We still gather uncertain evidence, weigh competing objectives and live with the consequences. The difference is that today our decisions can be explicit, data-rich, algorithmically consistent and publicly auditable. In short, we finally have the tooling to do why—to act on causes rather than chase correlations—and to make every consequential choice a learning opportunity.
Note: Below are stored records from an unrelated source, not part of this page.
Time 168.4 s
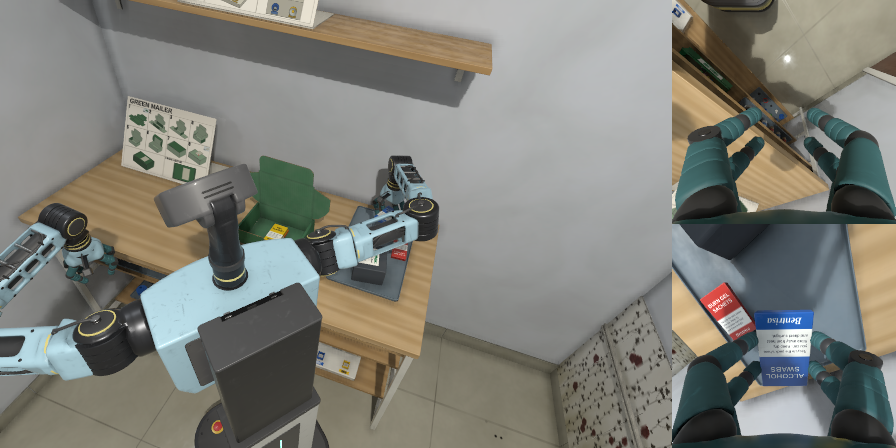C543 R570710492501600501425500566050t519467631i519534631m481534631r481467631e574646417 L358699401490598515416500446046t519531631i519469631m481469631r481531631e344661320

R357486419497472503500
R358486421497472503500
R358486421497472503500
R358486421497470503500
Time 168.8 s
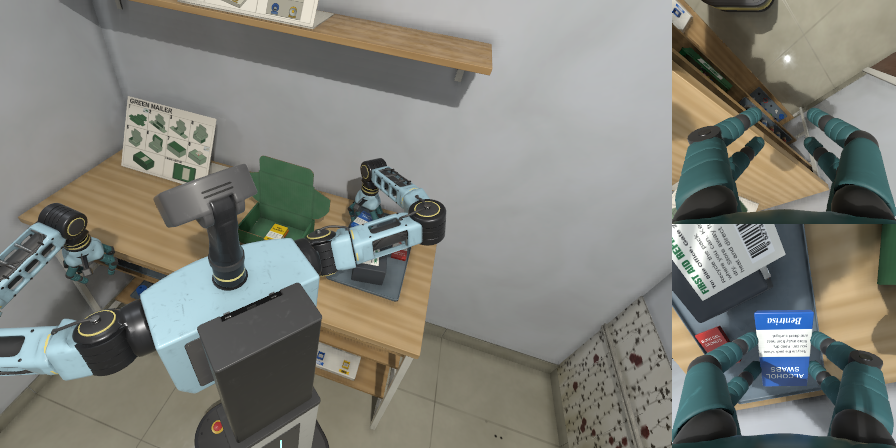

This is how we can decide to decide now, and how we will decide better tomorrow.
Footnote:
Professor Jack Dowie is a prominent academic in health impact analysis and decision-making. He served as Professor of Health Impact Analysis at the London School of Hygiene and Tropical Medicine (LSHTM) and is now Professor Emeritus. His work focuses on decision technologies, multi-criteria decision analysis, and preference-sensitive approaches in healthcare. His classroom was a Socratic arena where clinical guidelines, public policies, and personal choices were all dismantled into objectives, uncertainties, and preferences, then rebuilt under the uncompromising lens of Bayes and expected utility.
Key Contributions
- Decision Analysis: Jack Dowie has extensively explored decision analysis, particularly its application in clinical settings. He advocates for integrating evidence-based, cost-effective, and preference-driven methods into medical decision-making.
- Teaching: He taught modules on professional judgment and decision-making, including courses at LSHTM and the Open University. His courses often challenged participants to reconsider intuitive resistance to analytical approaches.
- Publications: Dowie authored significant works like Professional Judgment: A Reader in Clinical Decision Making and numerous articles on health economics, clinical decision support, and patient-centered care.
Philosophy
Dowie emphasises the balance between intuition and analytical reasoning in decision-making. He developed frameworks like the "Cognitive Continuum" to assess the interplay between rapid intuitive processes and slower analytical ones. He also highlights the importance of processing emotions into value judgments for effective decision analysis.
Influence
Jack Dowie’s work remains influential in shaping how healthcare decisions are analysed and implemented globally. For me personally, attending his 2004 course detonated two assumptions:
- Technology is neutral. Dowie showed that every model encodes values; hiding them behind equations is camouflage, not objectivity.
- Institutions decide, people implement. He flipped the script: people decide; institutions should clarify and honour those decisions—or be redesigned.
Those insights recalibrated my trajectory to initiating PhD research on decisioning systems, the eventual birth of IXO, and a two-decade obsession with making agency choices explicit, auditable, and aligned with real human stakes. Dowie didn’t just teach me how to model decisions; he taught me why transparent decision-making is itself a moral act.